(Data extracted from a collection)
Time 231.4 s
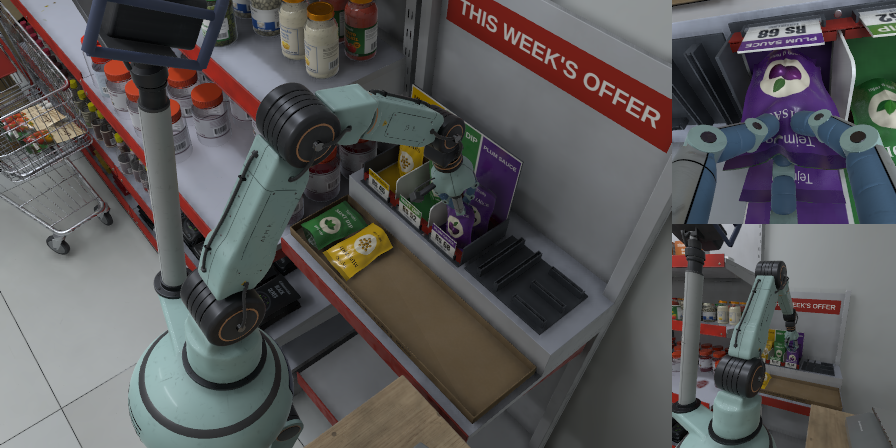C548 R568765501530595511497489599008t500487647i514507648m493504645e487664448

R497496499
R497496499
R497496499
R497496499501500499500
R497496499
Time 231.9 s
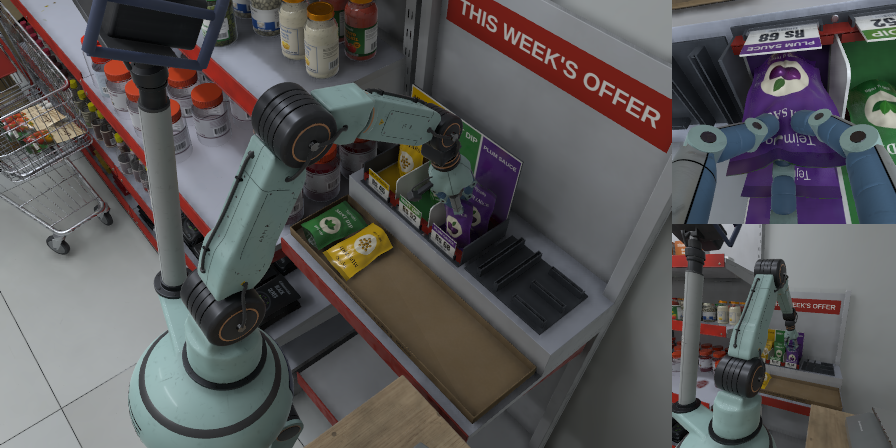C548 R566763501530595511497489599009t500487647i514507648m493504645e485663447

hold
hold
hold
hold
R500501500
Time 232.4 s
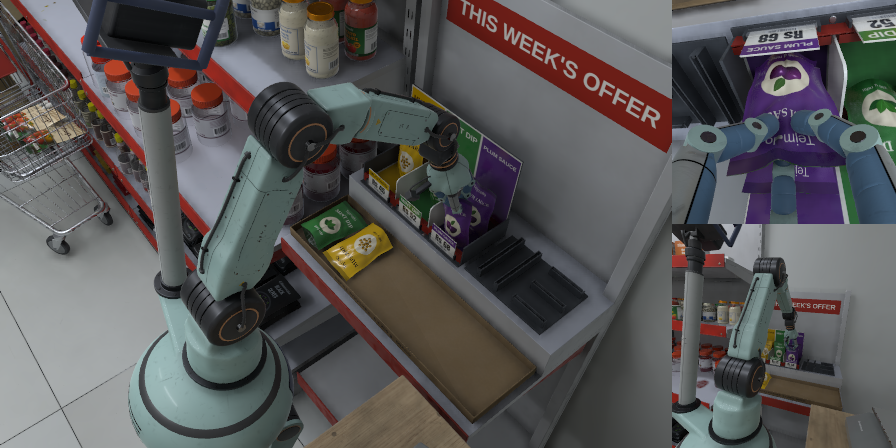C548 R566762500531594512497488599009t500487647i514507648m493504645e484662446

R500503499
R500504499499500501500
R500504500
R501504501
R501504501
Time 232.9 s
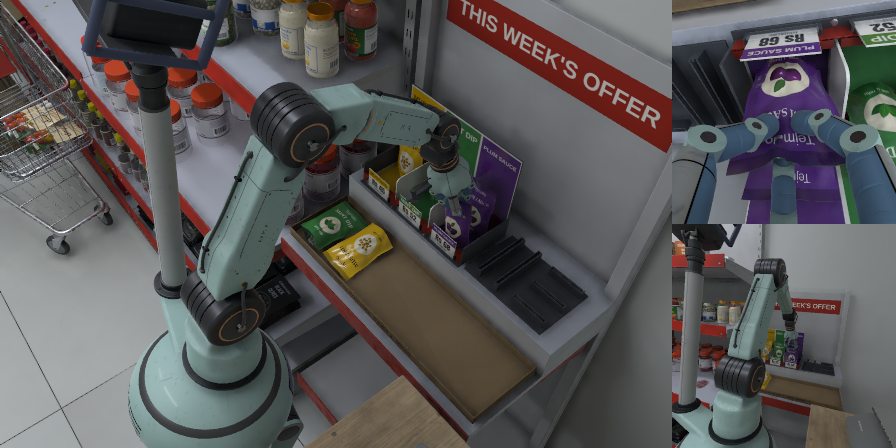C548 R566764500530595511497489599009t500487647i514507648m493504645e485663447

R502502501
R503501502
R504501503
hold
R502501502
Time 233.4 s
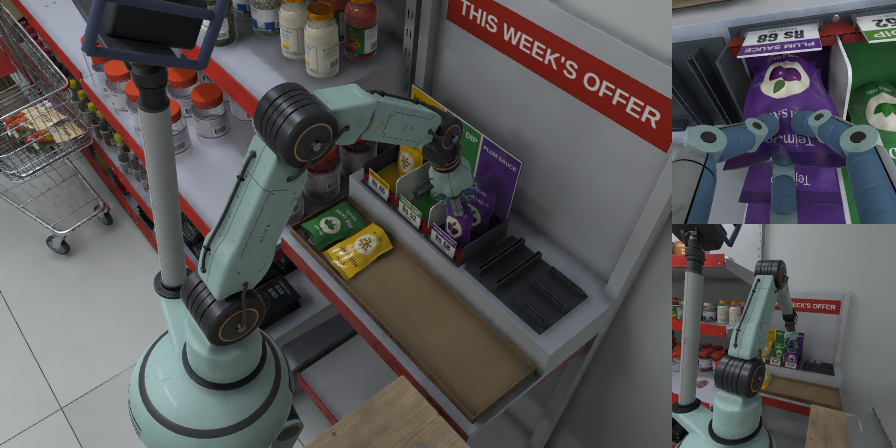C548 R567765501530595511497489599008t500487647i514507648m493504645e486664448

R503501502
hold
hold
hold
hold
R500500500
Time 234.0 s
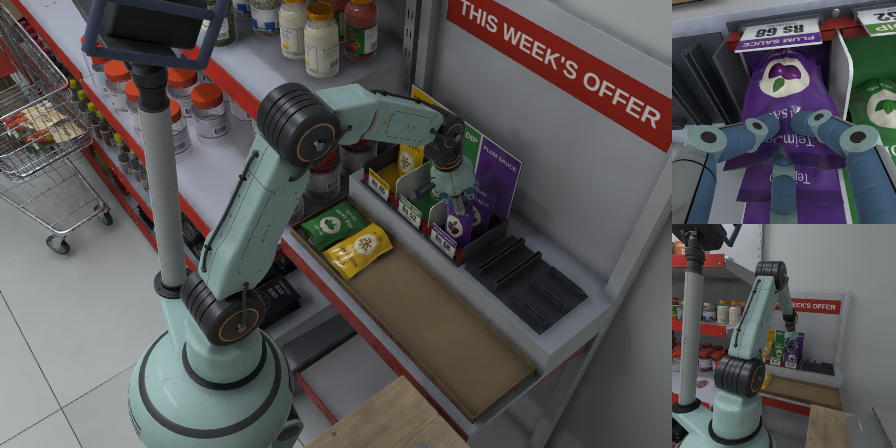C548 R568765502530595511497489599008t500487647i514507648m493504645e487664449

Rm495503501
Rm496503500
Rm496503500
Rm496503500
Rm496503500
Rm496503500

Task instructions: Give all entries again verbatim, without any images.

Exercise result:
Time 231.4 s
C548 R568765501530595511497489599008t500487647i514507648m493504645e487664448

R497496499
R497496499
R497496499
R497496499501500499500
R497496499
Time 231.9 s
C548 R566763501530595511497489599009t500487647i514507648m493504645e485663447

hold
hold
hold
hold
R500501500
Time 232.4 s
C548 R566762500531594512497488599009t500487647i514507648m493504645e484662446

R500503499
R500504499499500501500
R500504500
R501504501
R501504501
Time 232.9 s
C548 R566764500530595511497489599009t500487647i514507648m493504645e485663447

R502502501
R503501502
R504501503
hold
R502501502
Time 233.4 s
C548 R567765501530595511497489599008t500487647i514507648m493504645e486664448

R503501502
hold
hold
hold
hold
R500500500
Time 234.0 s
C548 R568765502530595511497489599008t500487647i514507648m493504645e487664449

Rm495503501
Rm496503500
Rm496503500
Rm496503500
Rm496503500
Rm496503500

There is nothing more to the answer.